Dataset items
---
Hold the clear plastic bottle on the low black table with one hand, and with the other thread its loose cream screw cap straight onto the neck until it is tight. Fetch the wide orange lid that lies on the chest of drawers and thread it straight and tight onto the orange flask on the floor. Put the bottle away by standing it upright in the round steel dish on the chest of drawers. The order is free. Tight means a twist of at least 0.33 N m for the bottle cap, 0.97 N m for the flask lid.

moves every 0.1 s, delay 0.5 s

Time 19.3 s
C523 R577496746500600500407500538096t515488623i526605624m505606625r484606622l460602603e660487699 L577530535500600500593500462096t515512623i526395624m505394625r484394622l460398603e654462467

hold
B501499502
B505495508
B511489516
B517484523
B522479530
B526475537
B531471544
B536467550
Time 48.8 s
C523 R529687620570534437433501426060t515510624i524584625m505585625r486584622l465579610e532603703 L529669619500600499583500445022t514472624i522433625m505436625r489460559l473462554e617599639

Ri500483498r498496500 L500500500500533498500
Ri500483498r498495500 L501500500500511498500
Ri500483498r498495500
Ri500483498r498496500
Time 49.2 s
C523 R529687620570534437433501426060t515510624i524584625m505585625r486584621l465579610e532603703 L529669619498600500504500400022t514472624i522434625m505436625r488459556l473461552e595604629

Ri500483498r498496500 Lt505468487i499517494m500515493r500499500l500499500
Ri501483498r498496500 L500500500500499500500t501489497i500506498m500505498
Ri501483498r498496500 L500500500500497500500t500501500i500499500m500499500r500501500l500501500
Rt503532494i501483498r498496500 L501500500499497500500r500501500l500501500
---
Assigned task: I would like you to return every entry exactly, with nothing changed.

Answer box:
Hold the clear plastic bottle on the low black table with one hand, and with the other thread its loose cream screw cap straight onto the neck until it is tight. Fetch the wide orange lid that lies on the chest of drawers and thread it straight and tight onto the orange flask on the floor. Put the bottle away by standing it upright in the round steel dish on the chest of drawers. The order is free. Tight means a twist of at least 0.33 N m for the bottle cap, 0.97 N m for the flask lid.

moves every 0.1 s, delay 0.5 s

Time 19.3 s
C523 R577496746500600500407500538096t515488623i526605624m505606625r484606622l460602603e660487699 L577530535500600500593500462096t515512623i526395624m505394625r484394622l460398603e654462467

hold
B501499502
B505495508
B511489516
B517484523
B522479530
B526475537
B531471544
B536467550
Time 48.8 s
C523 R529687620570534437433501426060t515510624i524584625m505585625r486584622l465579610e532603703 L529669619500600499583500445022t514472624i522433625m505436625r489460559l473462554e617599639

Ri500483498r498496500 L500500500500533498500
Ri500483498r498495500 L501500500500511498500
Ri500483498r498495500
Ri500483498r498496500
Time 49.2 s
C523 R529687620570534437433501426060t515510624i524584625m505585625r486584621l465579610e532603703 L529669619498600500504500400022t514472624i522434625m505436625r488459556l473461552e595604629

Ri500483498r498496500 Lt505468487i499517494m500515493r500499500l500499500
Ri501483498r498496500 L500500500500499500500t501489497i500506498m500505498
Ri501483498r498496500 L500500500500497500500t500501500i500499500m500499500r500501500l500501500
Rt503532494i501483498r498496500 L501500500499497500500r500501500l500501500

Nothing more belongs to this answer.